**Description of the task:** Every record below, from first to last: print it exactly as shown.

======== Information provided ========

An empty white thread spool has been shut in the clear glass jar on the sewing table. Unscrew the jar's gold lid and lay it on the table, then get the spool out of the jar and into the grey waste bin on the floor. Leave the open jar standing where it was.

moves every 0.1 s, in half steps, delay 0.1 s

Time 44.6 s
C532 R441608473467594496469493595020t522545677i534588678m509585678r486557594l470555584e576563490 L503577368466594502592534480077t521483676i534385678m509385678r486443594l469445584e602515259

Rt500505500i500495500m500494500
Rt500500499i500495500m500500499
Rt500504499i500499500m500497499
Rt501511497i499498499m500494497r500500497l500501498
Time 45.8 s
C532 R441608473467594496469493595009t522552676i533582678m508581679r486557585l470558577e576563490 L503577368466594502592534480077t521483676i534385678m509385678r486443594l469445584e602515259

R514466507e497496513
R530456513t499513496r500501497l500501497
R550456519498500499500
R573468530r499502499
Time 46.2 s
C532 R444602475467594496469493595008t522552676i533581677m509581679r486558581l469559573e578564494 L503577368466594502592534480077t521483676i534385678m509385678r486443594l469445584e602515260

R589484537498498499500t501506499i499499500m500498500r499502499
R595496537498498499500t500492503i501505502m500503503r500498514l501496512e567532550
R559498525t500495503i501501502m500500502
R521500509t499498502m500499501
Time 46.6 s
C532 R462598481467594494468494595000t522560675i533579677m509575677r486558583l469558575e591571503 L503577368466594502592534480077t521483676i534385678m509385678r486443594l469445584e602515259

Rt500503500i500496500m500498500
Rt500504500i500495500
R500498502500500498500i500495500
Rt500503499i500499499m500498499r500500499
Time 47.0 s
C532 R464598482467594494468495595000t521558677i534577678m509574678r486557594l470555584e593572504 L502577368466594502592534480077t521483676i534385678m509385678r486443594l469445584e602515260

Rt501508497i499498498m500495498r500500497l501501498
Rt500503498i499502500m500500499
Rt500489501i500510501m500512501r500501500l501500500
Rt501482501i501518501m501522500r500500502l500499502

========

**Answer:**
An empty white thread spool has been shut in the clear glass jar on the sewing table. Unscrew the jar's gold lid and lay it on the table, then get the spool out of the jar and into the grey waste bin on the floor. Leave the open jar standing where it was.

moves every 0.1 s, in half steps, delay 0.1 s

Time 44.6 s
C532 R441608473467594496469493595020t522545677i534588678m509585678r486557594l470555584e576563490 L503577368466594502592534480077t521483676i534385678m509385678r486443594l469445584e602515259

Rt500505500i500495500m500494500
Rt500500499i500495500m500500499
Rt500504499i500499500m500497499
Rt501511497i499498499m500494497r500500497l500501498
Time 45.8 s
C532 R441608473467594496469493595009t522552676i533582678m508581679r486557585l470558577e576563490 L503577368466594502592534480077t521483676i534385678m509385678r486443594l469445584e602515259

R514466507e497496513
R530456513t499513496r500501497l500501497
R550456519498500499500
R573468530r499502499
Time 46.2 s
C532 R444602475467594496469493595008t522552676i533581677m509581679r486558581l469559573e578564494 L503577368466594502592534480077t521483676i534385678m509385678r486443594l469445584e602515260

R589484537498498499500t501506499i499499500m500498500r499502499
R595496537498498499500t500492503i501505502m500503503r500498514l501496512e567532550
R559498525t500495503i501501502m500500502
R521500509t499498502m500499501
Time 46.6 s
C532 R462598481467594494468494595000t522560675i533579677m509575677r486558583l469558575e591571503 L503577368466594502592534480077t521483676i534385678m509385678r486443594l469445584e602515259

Rt500503500i500496500m500498500
Rt500504500i500495500
R500498502500500498500i500495500
Rt500503499i500499499m500498499r500500499
Time 47.0 s
C532 R464598482467594494468495595000t521558677i534577678m509574678r486557594l470555584e593572504 L502577368466594502592534480077t521483676i534385678m509385678r486443594l469445584e602515260

Rt501508497i499498498m500495498r500500497l501501498
Rt500503498i499502500m500500499
Rt500489501i500510501m500512501r500501500l501500500
Rt501482501i501518501m501522500r500500502l500499502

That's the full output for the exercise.